Lani Guinier was right when she argued our electoral system is deeply flawed. Though we don’t have a Tyranny of the Majority so much in America, as a tyranny of two minority parties, who have blocked access to any attempt to wrestle away their hold on political power. But I’m getting ahead of myself. Who is this Lani Guinier person of whom you speak, Steven, and what, if anything does she have to do with the Clintons?
In 1993, Lani Guinier was already a distinguished Harvard Law Professor, and a well regarded civil rights attorney, when President Bill Clinton nominated her to be the first African American woman, and the “first practicing civil rights attorney” to head the US Justice Department’s Civil Rights division. Her nomination was a pretty big deal at the time. She would have been the chief lawyer for the federal government charged with enforcing civil rights laws “on employment, education, housing and voting.”
Guinier was also a close personal friend of Bill and Hillary Clinton, whom she met when they all attended Yale Law School together in the early seventies. In fact, both Bill and Hillary attended her small, very private wedding to her husband, Nolan Bowie. After graduation, she served as a law clerk for a prominent African American Court of Appeals Justice, then as the special assistant to the assistant Attorney General in charge of civil rights enforcement during the Carter administration. Later, she worked for the NAACP Defense Fund, losing only two of the many cases she brought and eventually rising to become the head of its Voting Rights project. She was a perfect choice to head up the Civil Rights Division of the Department of Justice.

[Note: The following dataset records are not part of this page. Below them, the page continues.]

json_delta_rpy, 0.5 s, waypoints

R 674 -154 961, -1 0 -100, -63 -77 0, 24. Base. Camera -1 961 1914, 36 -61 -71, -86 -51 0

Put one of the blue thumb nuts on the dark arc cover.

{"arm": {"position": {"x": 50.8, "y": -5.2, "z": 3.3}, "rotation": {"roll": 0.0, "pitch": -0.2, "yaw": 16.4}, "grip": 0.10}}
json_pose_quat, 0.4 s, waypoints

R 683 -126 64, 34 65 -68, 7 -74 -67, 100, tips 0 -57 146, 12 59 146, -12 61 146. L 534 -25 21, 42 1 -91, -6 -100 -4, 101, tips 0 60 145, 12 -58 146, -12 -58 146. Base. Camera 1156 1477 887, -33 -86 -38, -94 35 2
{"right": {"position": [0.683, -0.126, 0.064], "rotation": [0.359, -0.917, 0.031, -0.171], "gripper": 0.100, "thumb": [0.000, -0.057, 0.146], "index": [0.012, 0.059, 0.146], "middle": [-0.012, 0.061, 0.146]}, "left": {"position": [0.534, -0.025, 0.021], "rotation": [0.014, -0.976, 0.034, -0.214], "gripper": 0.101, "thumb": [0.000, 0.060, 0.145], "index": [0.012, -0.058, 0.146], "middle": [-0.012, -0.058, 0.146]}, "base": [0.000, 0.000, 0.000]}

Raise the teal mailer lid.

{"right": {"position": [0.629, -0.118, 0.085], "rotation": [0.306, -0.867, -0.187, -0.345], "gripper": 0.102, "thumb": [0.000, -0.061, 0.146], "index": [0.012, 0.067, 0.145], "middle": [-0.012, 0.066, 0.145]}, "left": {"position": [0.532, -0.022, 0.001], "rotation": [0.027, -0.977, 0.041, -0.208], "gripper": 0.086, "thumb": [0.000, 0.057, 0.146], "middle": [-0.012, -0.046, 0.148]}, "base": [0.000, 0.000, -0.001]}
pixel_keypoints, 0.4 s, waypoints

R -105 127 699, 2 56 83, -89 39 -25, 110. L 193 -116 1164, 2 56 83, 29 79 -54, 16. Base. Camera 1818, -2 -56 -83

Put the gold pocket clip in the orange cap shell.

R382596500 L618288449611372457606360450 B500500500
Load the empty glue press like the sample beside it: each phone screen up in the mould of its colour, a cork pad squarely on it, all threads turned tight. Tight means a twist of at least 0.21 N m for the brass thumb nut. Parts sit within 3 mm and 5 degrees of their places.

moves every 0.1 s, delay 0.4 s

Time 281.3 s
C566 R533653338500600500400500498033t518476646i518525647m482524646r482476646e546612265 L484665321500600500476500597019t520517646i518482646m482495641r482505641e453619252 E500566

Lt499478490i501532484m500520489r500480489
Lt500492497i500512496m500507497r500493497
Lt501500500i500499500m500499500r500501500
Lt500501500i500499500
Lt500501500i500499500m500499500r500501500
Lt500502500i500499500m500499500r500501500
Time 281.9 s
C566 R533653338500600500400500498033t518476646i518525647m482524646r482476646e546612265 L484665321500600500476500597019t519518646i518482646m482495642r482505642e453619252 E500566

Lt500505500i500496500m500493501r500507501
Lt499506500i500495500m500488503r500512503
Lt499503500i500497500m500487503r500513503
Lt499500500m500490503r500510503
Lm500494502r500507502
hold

However, on April 23, 1993, she was unfairly attacked by Clint Bolick, a former Reagan justice, in a deceitful op-ed hit piece in The Wall Street Journal, “Clinton’s Quota Queens,” because of law articles she had written that promoted proportional voting as a better electoral system for a democracy than our current winner take all system. In fact, Guinier was an opponent of racial quotas as a means to ameliorate past discrimination. The other lie spread about her, that she favored creating special districts to ensure African American representation in state legislatures and Congress, was also demonstrably false.
One of the most prominent themes of the attack on Guinier was her supposed support for electoral districts shaped to ensure a black majority – a process known as “race-conscious districting.” An entire op-ed in the New York Times — which appeared on the day her nomination was withdrawn (6/3/93) — was based on the premise that Guinier was in favor of “segregating black voters in black-majority districts.”

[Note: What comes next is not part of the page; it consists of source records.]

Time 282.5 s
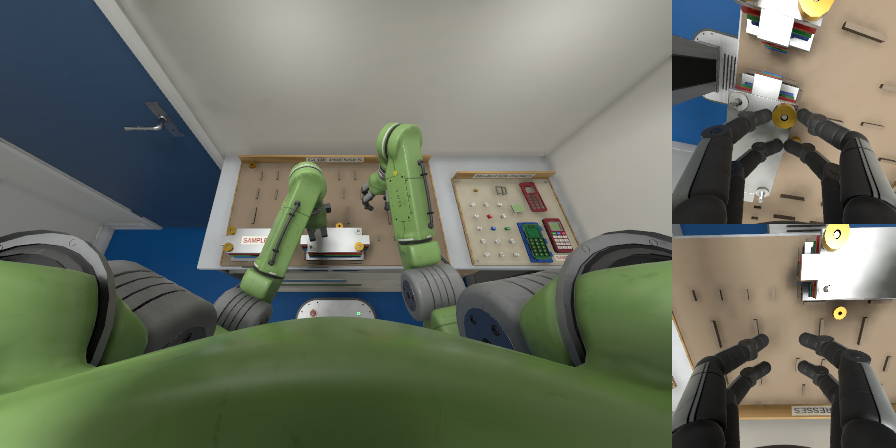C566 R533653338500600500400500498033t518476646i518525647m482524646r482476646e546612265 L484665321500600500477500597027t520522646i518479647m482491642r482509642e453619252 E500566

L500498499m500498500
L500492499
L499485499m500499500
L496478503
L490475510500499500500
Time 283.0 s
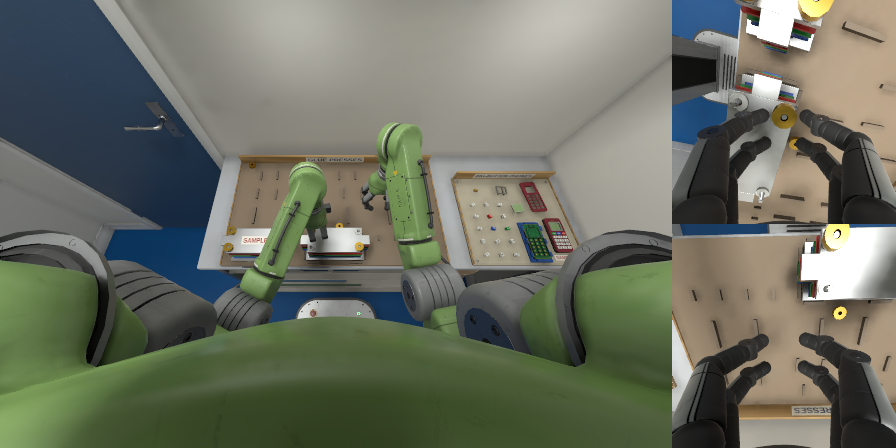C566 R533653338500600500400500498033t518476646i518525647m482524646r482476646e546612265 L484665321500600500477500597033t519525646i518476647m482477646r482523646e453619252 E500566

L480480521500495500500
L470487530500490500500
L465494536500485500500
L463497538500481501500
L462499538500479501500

In reality, Guinier is the most prominent voice in the civil rights community challenging such districting. In sharp contrast to her media caricature as a racial isolationist, she has criticized race-conscious districting (Boston Review, 9-10/92) because it “isolates blacks from potential white allies” and “suppresses the potential development of issue-based campaigning and cross-racial coalitions.”
Another media tactic against Guinier was to dub her a “quota queen,” a phrase first used in a Wall Street Journal op-ed (4/30/93) by Clint Bolick, a Reagan-era Justice Department official. The racially loaded term combines the “welfare queen” stereotype with the dreaded “quota,” a buzzword that almost killed the 1991 Civil Rights Act.
The problem is that Guinier is an opponent of quotas to ensure representation of minorities. In an article in the Harvard Civil Rights-Civil Liberties Law Review (Spring/89), she stated that “the enforcement of this representational right does not require legislative set-asides, color-coded ballots, electoral quotas or ‘one black, two votes’ remedies.”
Nonetheless, Bill Clinton, rather than defend her, or allow her to defend herself, withdrew her nomination. Indeed, some very familiar liberal Democrats, including Senators Ted Kennedy and and Carol Moseley-Braun demanded Clinton place her head on the chopping block to appease not only Republicans but conservative Democrats.
Thus, that master of triangulation, the “Big Dog” himself, folded like a cheap lawn chair to the drumbeat of media and Republican pressure by withdrawing her nomination. However, instead of allowing her to gracefully bow out, Clinton made a point of blasting her for having anti-democratic views. He never gave her the chance, which she requested, to defend her views at a public hearing before the Senate. He discarded her as one would a worthless piece of trash.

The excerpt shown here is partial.